En repetidas ocasiones, Juan Pablo II dijo que el mundo actual está caracterizado por “una guerra de los poderosos contra los débiles”. Es evidente que esa guerra es letal en muchos aspectos, y por eso el papa Francisco ha dicho que una economía sin solidaridad “mata”. En otras palabras, llega a ser una economía asesina; en otras palabras, hay ciertos modos de organizar la economía que son pecaminosos o —si se quiere hablar en términos no religiosos— brutalmente contradictorios con la ética. Las estructuras de pecado, entre las cuales se encuentra en este momento la organización legal del salario mínimo, deben convertirse, dice la Iglesia, en “estructuras de solidaridad”. La solidaridad la define la Iglesia como “la determinación firme y perseverante de empeñarse por el bien común; es decir, por el bien de todos y cada uno, para que todos seamos verdaderamente responsables de todos”. Es difícil pensar que quienes fijan un salario de escasos cien dólares estén preocupados por el bien común. Lamentablemente, hay demasiada gente que confunde el bien común con la situación actual, con el statu quo. Y ciertamente, quienes fijan esos salarios miserables no viven con cien dólares mensuales. En los conceptos más sencillos de justicia social, incluso de una economía liberal, se habla de establecer un índice de bienes primarios. Pero en El Salvador quienes fijan salarios tan bajos limitan salvajemente las aspiraciones de la mayoría de nuestra gente a tener un hogar decente, un mínimo de propiedad privada, y a acceder a bienes considerados básicos en educación, salud y pensiones. En algunos casos, se limita incluso la alimentación adecuada, si tenemos en cuenta los todavía elevados índices de desnutrición infantil. La solidaridad, decimos, es el único remedio contra la violencia fomentada por instituciones, normas o procederes injustos. Y al ver la diferencia de ingresos entre quienes dictaminan el salario mínimo y quienes lo ganan, no parece que la solidaridad brille demasiado.

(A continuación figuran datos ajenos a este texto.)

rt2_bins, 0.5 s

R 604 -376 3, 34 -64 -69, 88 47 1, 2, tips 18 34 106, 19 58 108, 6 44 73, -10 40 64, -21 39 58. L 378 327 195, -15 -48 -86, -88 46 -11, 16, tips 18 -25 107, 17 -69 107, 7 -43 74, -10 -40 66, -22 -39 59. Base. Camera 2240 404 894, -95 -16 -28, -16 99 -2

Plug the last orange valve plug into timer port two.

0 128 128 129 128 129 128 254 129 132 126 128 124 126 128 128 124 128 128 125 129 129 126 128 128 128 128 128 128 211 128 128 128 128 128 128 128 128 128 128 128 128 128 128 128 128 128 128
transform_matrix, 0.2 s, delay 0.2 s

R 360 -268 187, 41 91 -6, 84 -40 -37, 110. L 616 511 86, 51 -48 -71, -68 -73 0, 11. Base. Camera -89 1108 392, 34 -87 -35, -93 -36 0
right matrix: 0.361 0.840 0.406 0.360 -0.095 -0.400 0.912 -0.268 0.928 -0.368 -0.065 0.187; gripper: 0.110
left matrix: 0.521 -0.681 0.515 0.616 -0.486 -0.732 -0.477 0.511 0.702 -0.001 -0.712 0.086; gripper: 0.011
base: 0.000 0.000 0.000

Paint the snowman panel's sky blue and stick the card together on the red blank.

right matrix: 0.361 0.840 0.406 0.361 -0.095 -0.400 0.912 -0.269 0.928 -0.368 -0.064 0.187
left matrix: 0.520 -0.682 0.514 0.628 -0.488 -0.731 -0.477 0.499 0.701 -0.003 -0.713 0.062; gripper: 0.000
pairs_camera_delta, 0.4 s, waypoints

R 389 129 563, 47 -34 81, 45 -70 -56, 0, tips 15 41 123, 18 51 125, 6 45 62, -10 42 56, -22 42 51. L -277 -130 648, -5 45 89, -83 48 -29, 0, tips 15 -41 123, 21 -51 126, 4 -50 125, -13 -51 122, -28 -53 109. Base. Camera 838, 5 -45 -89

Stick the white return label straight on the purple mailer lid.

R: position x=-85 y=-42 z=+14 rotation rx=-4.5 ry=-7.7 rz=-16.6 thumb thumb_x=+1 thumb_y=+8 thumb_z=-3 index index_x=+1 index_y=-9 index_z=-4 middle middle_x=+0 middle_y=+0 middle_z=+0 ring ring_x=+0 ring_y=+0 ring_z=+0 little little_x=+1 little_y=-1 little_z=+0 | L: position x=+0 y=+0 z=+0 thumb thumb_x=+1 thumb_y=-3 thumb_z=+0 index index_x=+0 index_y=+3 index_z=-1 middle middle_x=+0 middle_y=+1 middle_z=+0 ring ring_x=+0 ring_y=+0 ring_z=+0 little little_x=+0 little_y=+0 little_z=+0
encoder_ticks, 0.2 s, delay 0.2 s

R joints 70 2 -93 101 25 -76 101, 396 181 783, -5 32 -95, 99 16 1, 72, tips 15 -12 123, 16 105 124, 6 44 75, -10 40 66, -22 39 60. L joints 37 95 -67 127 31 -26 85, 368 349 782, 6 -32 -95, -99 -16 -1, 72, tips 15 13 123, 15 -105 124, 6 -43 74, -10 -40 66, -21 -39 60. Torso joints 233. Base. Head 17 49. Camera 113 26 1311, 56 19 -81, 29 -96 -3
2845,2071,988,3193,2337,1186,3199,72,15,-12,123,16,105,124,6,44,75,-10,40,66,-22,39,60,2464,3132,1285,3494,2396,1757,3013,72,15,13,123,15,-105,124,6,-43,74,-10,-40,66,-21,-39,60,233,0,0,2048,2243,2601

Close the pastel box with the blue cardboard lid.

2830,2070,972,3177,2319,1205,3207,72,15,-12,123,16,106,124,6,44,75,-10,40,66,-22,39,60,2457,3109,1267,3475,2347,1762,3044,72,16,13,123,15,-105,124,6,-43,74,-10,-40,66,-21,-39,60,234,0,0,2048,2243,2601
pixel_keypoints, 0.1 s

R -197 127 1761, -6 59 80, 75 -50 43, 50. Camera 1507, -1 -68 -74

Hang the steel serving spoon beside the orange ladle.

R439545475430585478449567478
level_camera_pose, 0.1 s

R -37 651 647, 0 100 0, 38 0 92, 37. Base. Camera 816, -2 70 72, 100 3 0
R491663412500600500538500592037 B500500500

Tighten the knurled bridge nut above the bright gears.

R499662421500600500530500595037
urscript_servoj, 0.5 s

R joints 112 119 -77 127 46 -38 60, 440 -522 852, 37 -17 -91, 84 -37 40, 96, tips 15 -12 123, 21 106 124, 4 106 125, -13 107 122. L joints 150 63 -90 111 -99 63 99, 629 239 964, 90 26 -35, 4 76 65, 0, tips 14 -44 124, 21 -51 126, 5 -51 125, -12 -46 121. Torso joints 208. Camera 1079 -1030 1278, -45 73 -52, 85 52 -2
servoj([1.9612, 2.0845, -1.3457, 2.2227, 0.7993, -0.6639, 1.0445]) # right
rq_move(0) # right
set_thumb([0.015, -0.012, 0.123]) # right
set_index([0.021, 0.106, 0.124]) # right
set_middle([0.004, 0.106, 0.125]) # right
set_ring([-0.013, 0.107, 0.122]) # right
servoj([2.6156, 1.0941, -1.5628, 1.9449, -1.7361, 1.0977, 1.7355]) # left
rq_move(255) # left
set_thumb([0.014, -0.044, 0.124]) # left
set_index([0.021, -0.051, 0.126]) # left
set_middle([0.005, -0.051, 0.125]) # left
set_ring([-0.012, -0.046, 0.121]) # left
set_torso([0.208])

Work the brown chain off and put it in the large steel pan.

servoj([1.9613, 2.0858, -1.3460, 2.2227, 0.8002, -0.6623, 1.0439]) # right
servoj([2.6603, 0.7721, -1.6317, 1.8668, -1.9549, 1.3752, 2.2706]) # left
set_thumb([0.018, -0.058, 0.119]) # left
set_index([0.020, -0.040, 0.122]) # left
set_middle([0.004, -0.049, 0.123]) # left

La conciencia de solidaridad, si la tenemos, nos dice que todos los habitantes de un país están en deuda con la sociedad en la que están inmersos. Presumimos de las pupusas como comida salvadoreña típica, pero no nos sentimos en deuda con los campesinos que producen el maíz. Si nos sintiéramos en deuda con ellos, más allá de la palabrería hueca, no permitiríamos que estuvieran fuera del Seguro Social. Nos gusta el pan dulce para acompañar el café, pero no nos preocupa el salario mínimo de la corta estacional de caña, la zafra, que es de 109.20 dólares al mes. Sentirse en deuda con la sociedad exige buscar justicia social. Si no somos capaces de satisfacer las necesidades básicas de nuestra gente trabajadora, no merecemos que los salvadoreños sean, como lo han sido hasta ahora, buenos trabajadores. Cuando alguien no paga una deuda, acaba teniendo problemas. Y nos parece bien que los tenga. Porque las deudas hay que pagarlas. Pero no queremos pagar nuestra deuda con los trabajadores esforzados de nuestro pueblo, que necesitan educación de calidad para sus hijos, salud decente gratuita, pensión de ancianidad. Juan Pablo II repitió muchas veces que sobre todo capital pesa una hipoteca social; es decir, una deuda social. Pero son pocos los capitales que pagan honestamente esa deuda.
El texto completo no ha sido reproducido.